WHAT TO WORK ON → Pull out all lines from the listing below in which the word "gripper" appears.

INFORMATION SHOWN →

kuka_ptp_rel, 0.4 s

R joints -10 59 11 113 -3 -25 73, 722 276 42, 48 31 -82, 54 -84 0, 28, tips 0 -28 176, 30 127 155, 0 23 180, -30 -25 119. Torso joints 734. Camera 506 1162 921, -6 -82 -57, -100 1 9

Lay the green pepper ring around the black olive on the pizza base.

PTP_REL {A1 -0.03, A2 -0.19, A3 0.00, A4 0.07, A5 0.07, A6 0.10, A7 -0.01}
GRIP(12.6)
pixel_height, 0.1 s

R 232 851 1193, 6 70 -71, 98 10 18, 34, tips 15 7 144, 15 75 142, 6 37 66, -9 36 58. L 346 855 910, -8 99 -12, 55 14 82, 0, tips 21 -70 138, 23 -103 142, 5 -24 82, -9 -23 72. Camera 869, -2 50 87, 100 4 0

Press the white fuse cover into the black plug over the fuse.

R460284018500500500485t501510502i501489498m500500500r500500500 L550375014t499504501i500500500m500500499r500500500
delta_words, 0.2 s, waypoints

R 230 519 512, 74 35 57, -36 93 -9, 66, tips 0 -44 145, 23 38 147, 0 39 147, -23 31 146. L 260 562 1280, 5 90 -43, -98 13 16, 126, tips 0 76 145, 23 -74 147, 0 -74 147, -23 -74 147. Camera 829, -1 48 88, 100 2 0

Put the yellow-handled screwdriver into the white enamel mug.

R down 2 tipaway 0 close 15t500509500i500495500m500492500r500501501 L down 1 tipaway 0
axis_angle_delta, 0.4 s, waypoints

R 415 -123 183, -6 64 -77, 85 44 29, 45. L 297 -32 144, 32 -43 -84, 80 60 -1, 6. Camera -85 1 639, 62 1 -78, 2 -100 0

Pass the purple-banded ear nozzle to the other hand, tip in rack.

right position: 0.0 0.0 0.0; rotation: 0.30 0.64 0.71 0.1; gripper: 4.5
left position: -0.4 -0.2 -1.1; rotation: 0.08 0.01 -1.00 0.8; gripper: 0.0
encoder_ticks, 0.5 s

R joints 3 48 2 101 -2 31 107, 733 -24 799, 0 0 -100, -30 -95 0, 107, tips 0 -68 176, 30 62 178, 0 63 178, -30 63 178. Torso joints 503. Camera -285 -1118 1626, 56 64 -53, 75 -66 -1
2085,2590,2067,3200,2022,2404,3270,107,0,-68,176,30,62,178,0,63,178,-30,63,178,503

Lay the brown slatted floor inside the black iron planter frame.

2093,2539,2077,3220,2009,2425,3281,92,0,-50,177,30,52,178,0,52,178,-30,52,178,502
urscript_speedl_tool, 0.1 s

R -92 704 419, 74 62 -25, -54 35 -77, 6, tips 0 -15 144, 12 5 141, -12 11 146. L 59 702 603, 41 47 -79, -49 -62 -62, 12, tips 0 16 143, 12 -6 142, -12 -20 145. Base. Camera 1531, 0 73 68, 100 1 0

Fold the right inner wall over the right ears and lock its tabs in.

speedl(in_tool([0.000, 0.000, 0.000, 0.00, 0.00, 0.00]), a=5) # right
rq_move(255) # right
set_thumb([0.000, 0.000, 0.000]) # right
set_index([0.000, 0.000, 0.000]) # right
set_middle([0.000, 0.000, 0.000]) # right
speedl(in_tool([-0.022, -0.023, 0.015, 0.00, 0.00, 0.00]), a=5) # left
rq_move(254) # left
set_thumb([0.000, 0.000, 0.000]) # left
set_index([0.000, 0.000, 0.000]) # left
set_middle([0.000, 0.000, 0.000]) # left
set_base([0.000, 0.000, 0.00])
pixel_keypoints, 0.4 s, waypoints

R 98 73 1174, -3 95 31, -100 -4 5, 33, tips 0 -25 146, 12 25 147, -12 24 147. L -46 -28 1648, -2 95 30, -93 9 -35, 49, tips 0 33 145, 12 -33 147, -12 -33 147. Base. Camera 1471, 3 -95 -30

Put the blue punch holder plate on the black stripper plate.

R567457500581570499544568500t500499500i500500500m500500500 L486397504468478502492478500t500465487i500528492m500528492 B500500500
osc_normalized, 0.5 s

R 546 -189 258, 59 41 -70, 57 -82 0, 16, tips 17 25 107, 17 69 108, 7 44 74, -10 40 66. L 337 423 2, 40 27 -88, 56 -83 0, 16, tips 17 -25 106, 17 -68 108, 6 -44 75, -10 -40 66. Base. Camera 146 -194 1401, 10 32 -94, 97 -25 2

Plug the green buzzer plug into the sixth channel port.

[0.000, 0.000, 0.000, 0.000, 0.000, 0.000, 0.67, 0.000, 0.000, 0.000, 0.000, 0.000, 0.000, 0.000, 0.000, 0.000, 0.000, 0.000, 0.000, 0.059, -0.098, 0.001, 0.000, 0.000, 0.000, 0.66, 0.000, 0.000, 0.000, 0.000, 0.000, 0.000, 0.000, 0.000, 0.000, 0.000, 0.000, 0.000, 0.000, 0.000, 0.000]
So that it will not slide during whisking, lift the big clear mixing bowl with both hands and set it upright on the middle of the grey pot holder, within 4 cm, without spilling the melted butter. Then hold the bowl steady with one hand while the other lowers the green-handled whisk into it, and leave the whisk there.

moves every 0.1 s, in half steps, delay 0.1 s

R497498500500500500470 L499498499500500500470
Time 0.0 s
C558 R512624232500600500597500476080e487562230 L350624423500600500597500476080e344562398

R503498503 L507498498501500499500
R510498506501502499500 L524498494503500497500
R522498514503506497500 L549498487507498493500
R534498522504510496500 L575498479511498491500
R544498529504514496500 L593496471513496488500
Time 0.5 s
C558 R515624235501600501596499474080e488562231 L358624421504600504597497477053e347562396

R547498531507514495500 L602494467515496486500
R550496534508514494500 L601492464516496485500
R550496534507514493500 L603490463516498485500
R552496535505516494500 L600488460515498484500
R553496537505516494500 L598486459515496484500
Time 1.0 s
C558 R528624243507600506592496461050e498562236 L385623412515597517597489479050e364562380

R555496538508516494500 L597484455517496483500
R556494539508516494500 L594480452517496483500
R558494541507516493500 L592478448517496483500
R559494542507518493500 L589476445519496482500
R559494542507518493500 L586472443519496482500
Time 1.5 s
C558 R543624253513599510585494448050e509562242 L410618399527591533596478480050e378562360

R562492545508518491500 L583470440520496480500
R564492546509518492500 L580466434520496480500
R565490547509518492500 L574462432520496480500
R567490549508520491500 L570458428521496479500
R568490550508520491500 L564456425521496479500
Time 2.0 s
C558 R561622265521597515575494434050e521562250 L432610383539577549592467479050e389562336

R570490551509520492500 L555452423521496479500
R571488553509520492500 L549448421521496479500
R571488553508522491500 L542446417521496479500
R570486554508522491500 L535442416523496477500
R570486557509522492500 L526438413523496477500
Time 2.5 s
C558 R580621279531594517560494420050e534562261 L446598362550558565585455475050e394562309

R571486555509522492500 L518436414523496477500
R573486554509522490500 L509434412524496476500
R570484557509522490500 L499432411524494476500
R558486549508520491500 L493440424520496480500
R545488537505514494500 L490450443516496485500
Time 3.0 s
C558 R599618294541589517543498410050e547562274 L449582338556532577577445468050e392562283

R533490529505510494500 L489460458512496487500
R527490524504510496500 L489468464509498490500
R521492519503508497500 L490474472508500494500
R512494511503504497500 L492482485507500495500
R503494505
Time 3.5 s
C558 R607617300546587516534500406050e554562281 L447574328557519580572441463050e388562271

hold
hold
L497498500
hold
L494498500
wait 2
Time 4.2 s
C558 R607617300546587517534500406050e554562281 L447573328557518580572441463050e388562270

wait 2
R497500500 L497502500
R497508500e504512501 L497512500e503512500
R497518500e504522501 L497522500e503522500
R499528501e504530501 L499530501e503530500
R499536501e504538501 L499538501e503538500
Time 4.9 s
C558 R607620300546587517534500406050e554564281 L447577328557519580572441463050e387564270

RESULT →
right position: 0.0 0.0 0.0; rotation: 0.30 0.64 0.71 0.1; gripper: 4.5
left position: -0.4 -0.2 -1.1; rotation: 0.08 0.01 -1.00 0.8; gripper: 0.0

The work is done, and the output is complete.